Design a function `sample(p) -> int` that returns a random index `i` such that:
- \(\Pr(sample(p)=i) = p[i] / \sum_j p[j]\)
### Requirements
- The function will be called many times with the same `p`.
- Aim for \(O(\log M)\) time per sample after preprocessing.
### Follow-up
What if the probabilities do **not** sum to 1? Explain how your approach handles this.
### Clarifications
- Assume you have access to a random number generator that can produce a uniform float in \([0,1)\) or a uniform integer in a range.
- If \(\sum_j p[j] = 0\), you may define behavior (e.g., throw an error).

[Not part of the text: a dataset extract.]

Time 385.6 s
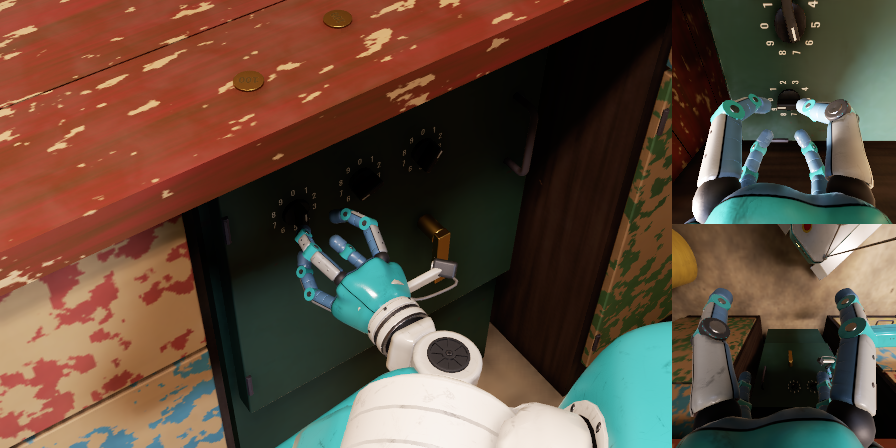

Quick Answer: This question evaluates proficiency in randomized algorithms and probability-based sampling, along with algorithmic preprocessing and data-structure design for efficient repeated sampling.
Sample indices from non-negative weights using explicit uniform tickets and binary search over cumulative sums.
Constraints
- Inputs are Python literals matching the function signature.
- Return a deterministic exact-match value.
Examples
Input: ([0.2,0.3,0.5], [0.0,0.2,0.51,0.99])
Expected Output: [0, 1, 2, 2]
Explanation: Cumulative sampling with explicit uniform tickets.
Input: ([2,3], [0.0,0.4,0.99])
Expected Output: [0, 1, 1]
Explanation: Weights need not sum to one.
Hints
- Clarify edge cases before coding.
- Keep the return value deterministic.